Operation of First Embodiment
[0046] Subsequently, operation of the supply pump used for the
common-rail fuel injection system according to the present
embodiment will be briefly described with reference to FIGS. 1 to
3D.
[0047] As the camshaft 1 of the supply pump rotates in
synchronization with rotation of the crankshaft of the engine, the
tappet roller 7 moves back and forth in the vertical direction
along the outer periphery (cam profile) of the cam 6. That is, the
tappet roller 7 moves upward and downward to implement vertical
motion. The movement of the tappet roller 7 is transmitted to the
tappet 9 via the roller pin 8 thereby to move the tappet 9 back and
forth inside the tappet accommodation chamber 14 in the vertical
direction in the drawing. That is, the tappet 9 moves upward and
downward to implement vertical motion. The movement of the tappet 9
is transmitted directly to the plunger 5 thereby to move the
plunger 5 back and forth inside the cylinder barrel 4 in the
vertical direction in the drawing. That is, the plunger 5 moves
upward and downward to implement vertical motion. In the present
state, fuel discharged from the feed pump is supplied through the
intake port of the supply pump into the fuel gallery.
[0048] In a configuration where the plunger 5 moves downward in a
fuel intake direction, when the solenoid valve opens, fuel is drawn
from the fuel gallery into the fuel intake hole. Subsequently, fuel
drawn into the fuel intake hole passes through the fuel intake hole
17a and the valve accommodation chamber 17b in this order. Thus,
the fuel is drawn into the fuel compression chamber 12.
Subsequently, the plunger 5 reaches a bottom dead center to invert
the moving direction of the plunger 5 to a fuel pressurization
direction to move upward again. In the present state, when the
solenoid valve is closed, the fuel compression chamber 12 reduces
in volume to pressurize fuel in the fuel compression chamber 12.
Subsequently, the plunger 5 further moves in the fuel
pressurization direction to increase the fuel pressure in the fuel
compression chamber 12 to be greater than a valve opening pressure
of the fuel discharge valve thereby to open the valve 15 of the
fuel discharge valve. In this way, high-pressure fuel is
pressure-fed from the fuel compression chamber 12 through the fuel
discharge passage into the common rail. Specifically, the
high-pressure fuel is fed from the fuel compression chamber 12 to
pass through the fuel discharge hole 18a, the discharge valve
accommodation chamber 18b, the fuel discharge hole 18c, and the
discharge port 19, in this order, into the common rail. Thus, the
high-pressure fuel is accumulated in the common rail. The multiple
injectors are actuated to open at arbitrary injection timings,
thereby to inject the accumulated high-pressure fuel into the
engine cylinders, respectively, at predetermined timings.
[0049] Fuel is discharged from the fuel compression chamber 12 of
the supply pump in a pressure feed stroke.
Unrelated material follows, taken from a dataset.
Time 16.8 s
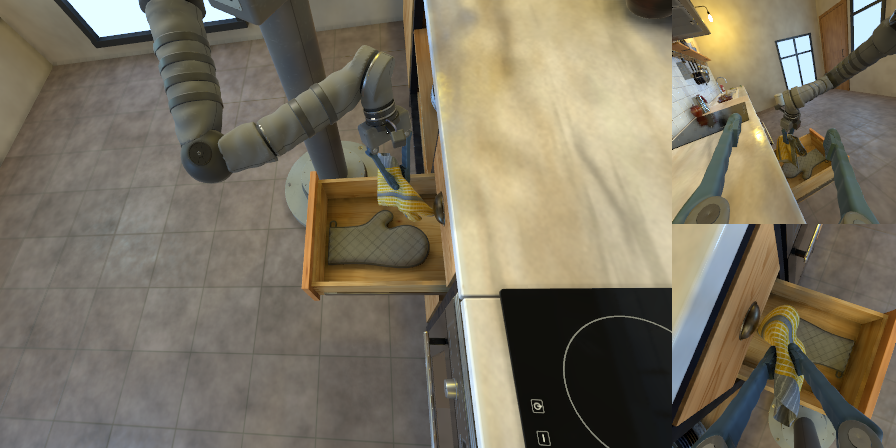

It is noted that, in the
pressure feed stroke, fuel in the fuel compression chamber 12 is
returned through a fuel intake passage into the fuel gallery, while
the solenoid valve opens. More specifically, in a period after the
plunger 5 starts moving upward until the solenoid valve closes to
start to pressure feed fuel, fuel is returned from the fuel
compression chamber 12 to pass through the fuel intake hole, the
fuel intake hole 17a, and the valve accommodation chamber 17b, in
this order, into the fuel gallery. This stroke is referred to as a
pre-stroke. When the solenoid valve closes, discharge of fuel into
the fuel gallery is terminated. A quantity of fuel remaining in the
fuel compression chamber 12, when the solenoid valve closes,
regulates a fuel discharge quantity (pump discharge quantity or
pump pressure feed quantity). The solenoid valve closes at a
closing timing, which is a pressure feed start timing. As the
closing timing of the solenoid valve is advanced toward the bottom
dead center of the plunger 5, a pressure feed time period is
increased thereby to increase the pump discharge quantity. Maximum
quantity pressure feed is performed to pressure feed fuel at a
maximum quantity in a case where the closing timing of the solenoid
valve is substantially set at the bottom dead center of the plunger
5.
Effect of First Embodiment
[0050] As described above, the tappet 9 of the plunger actuator
according to the present embodiment is equipped with the roller
releasing portion 61 to 63 and 71 to 73. The roller releasing
portion is to avoid contact with the outer periphery of the tappet
roller 7. The roller releasing portion 61 to 63 and 71 to 73 is
equipped with the reinforcing ribs 65 and 66, each of which is in
the recessed curved shape. The reinforcing ribs 65 and 66 are
protruded from the reference surface 64 of the inner wall of the
roller accommodation chamber 42 toward the tappet roller 7. As
shown by an arrow A in FIG. 5, the partition wall 43 of the tappet
9 may receive a large concentric load from the tappet contact
portion 33 of the plunger 5. In addition, as shown by arrows B in
FIG. 5, the partition wall 43 of the tappet 9 may receive large
concentric loads from both ends of a roller pin (tappet roller) 7
in the rotational axis direction. Both the ends of the roller pin 7
may apply the concentric load onto the projected shaft portions 37.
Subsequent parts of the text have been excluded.